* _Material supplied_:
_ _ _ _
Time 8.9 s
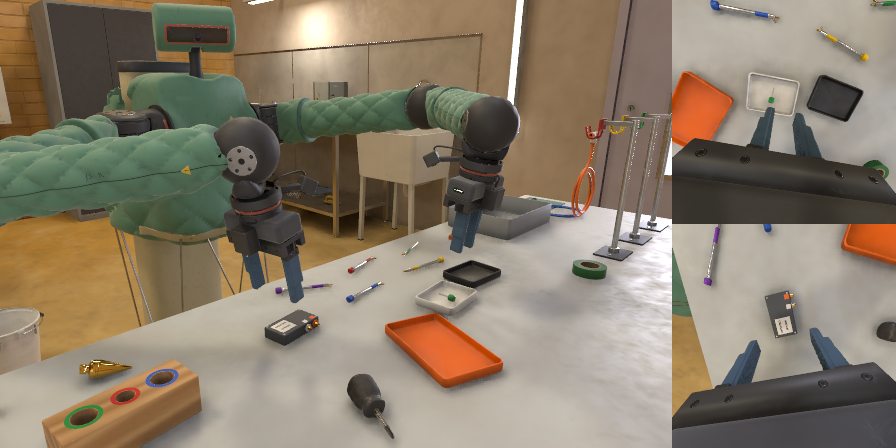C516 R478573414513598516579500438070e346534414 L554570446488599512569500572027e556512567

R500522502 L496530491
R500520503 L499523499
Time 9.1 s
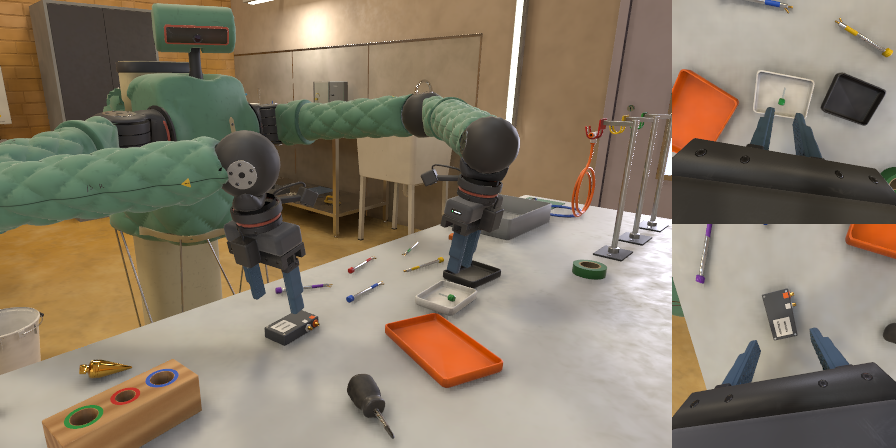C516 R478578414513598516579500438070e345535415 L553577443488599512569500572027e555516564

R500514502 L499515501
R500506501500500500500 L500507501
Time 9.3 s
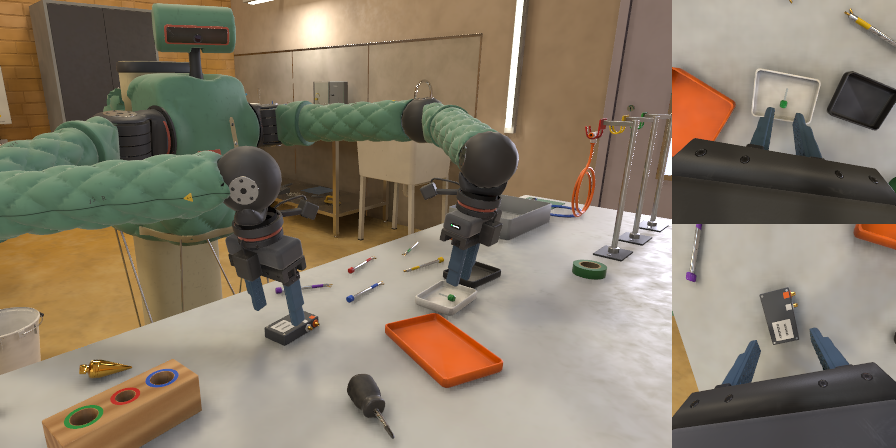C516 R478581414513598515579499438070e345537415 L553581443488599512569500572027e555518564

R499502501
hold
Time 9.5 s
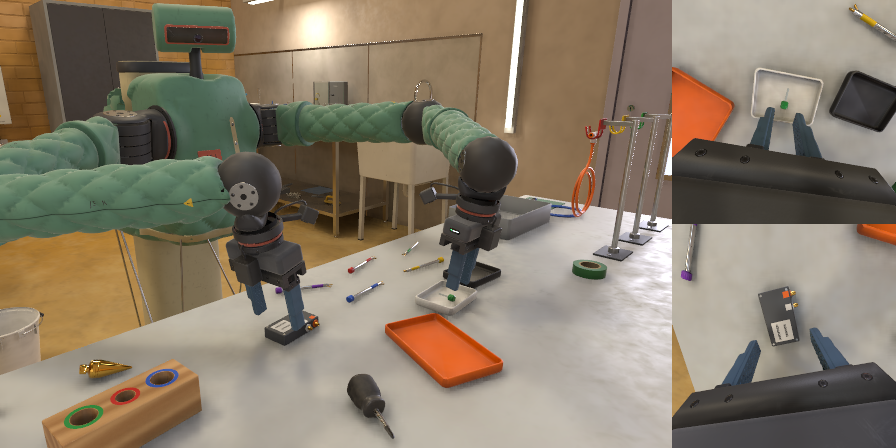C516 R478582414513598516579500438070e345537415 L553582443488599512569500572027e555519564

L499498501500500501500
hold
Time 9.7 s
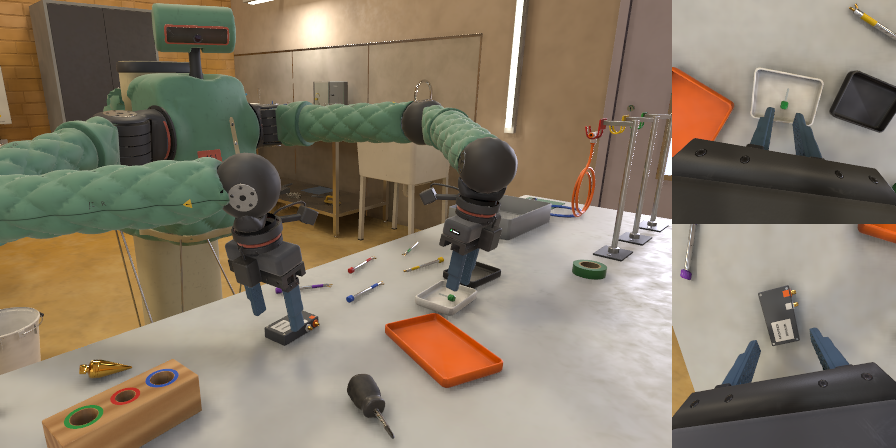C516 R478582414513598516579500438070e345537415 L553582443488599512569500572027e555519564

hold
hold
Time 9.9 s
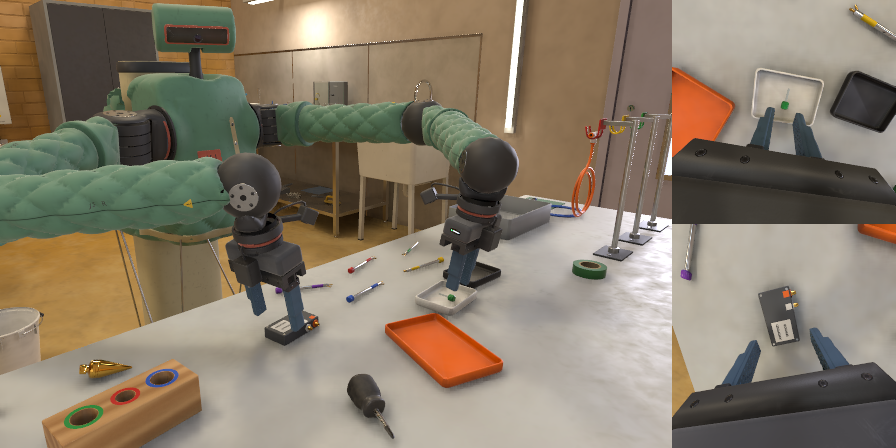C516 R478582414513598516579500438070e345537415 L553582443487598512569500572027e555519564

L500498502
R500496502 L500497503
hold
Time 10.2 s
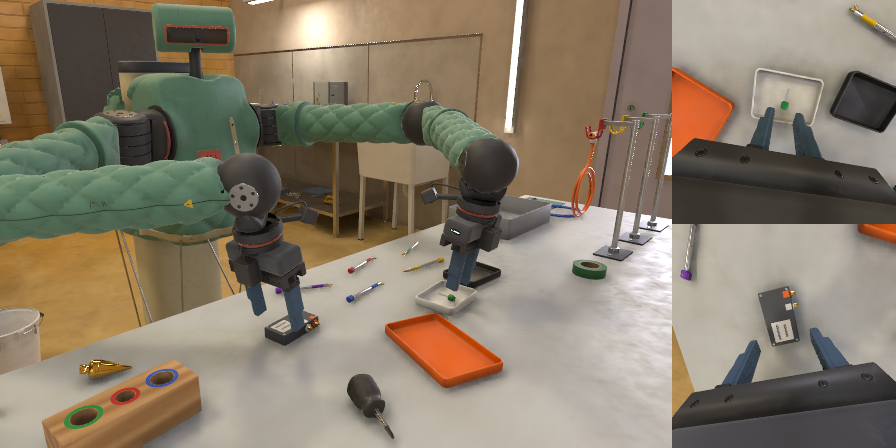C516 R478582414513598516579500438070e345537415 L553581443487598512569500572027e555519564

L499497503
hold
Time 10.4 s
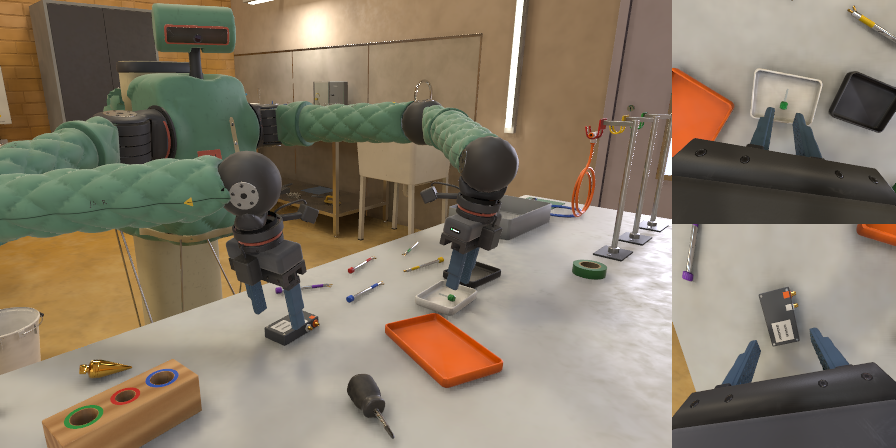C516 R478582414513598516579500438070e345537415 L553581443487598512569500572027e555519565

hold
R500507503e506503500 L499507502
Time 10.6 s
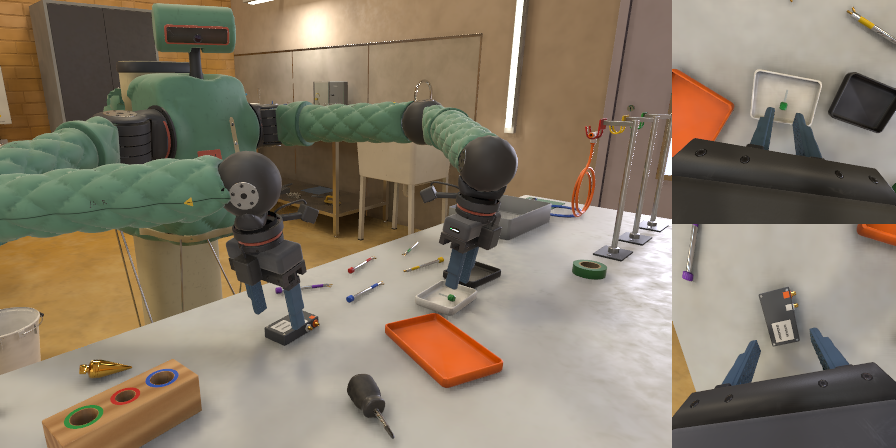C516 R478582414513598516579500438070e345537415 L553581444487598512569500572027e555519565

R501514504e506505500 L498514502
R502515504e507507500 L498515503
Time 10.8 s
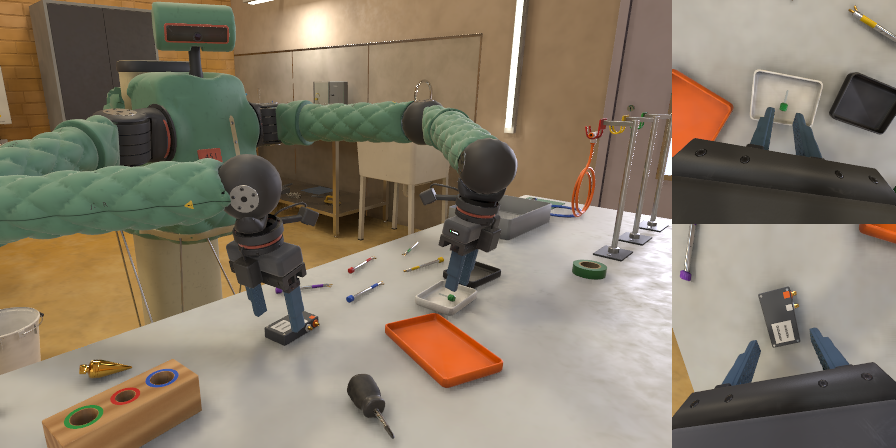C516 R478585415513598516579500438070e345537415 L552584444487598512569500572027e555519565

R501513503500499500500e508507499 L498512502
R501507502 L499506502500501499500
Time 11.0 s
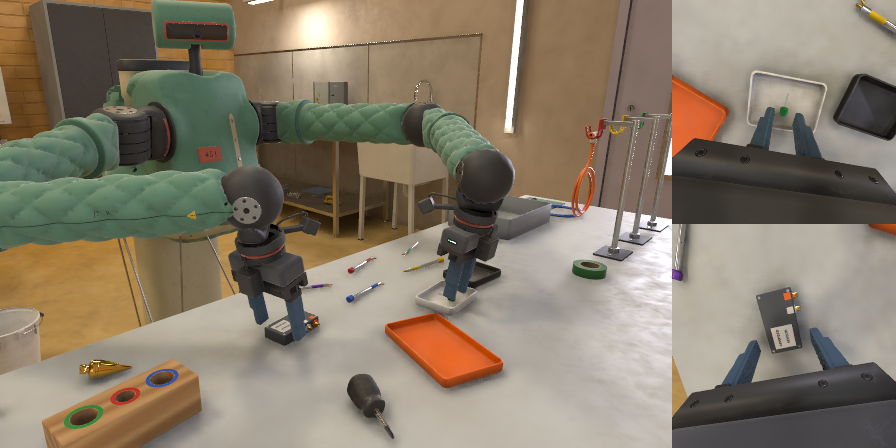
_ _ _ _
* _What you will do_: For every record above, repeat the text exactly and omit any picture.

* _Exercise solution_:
Time 8.9 s
C516 R478573414513598516579500438070e346534414 L554570446488599512569500572027e556512567

R500522502 L496530491
R500520503 L499523499
Time 9.1 s
C516 R478578414513598516579500438070e345535415 L553577443488599512569500572027e555516564

R500514502 L499515501
R500506501500500500500 L500507501
Time 9.3 s
C516 R478581414513598515579499438070e345537415 L553581443488599512569500572027e555518564

R499502501
hold
Time 9.5 s
C516 R478582414513598516579500438070e345537415 L553582443488599512569500572027e555519564

L499498501500500501500
hold
Time 9.7 s
C516 R478582414513598516579500438070e345537415 L553582443488599512569500572027e555519564

hold
hold
Time 9.9 s
C516 R478582414513598516579500438070e345537415 L553582443487598512569500572027e555519564

L500498502
R500496502 L500497503
hold
Time 10.2 s
C516 R478582414513598516579500438070e345537415 L553581443487598512569500572027e555519564

L499497503
hold
Time 10.4 s
C516 R478582414513598516579500438070e345537415 L553581443487598512569500572027e555519565

hold
R500507503e506503500 L499507502
Time 10.6 s
C516 R478582414513598516579500438070e345537415 L553581444487598512569500572027e555519565

R501514504e506505500 L498514502
R502515504e507507500 L498515503
Time 10.8 s
C516 R478585415513598516579500438070e345537415 L552584444487598512569500572027e555519565

R501513503500499500500e508507499 L498512502
R501507502 L499506502500501499500
Time 11.0 s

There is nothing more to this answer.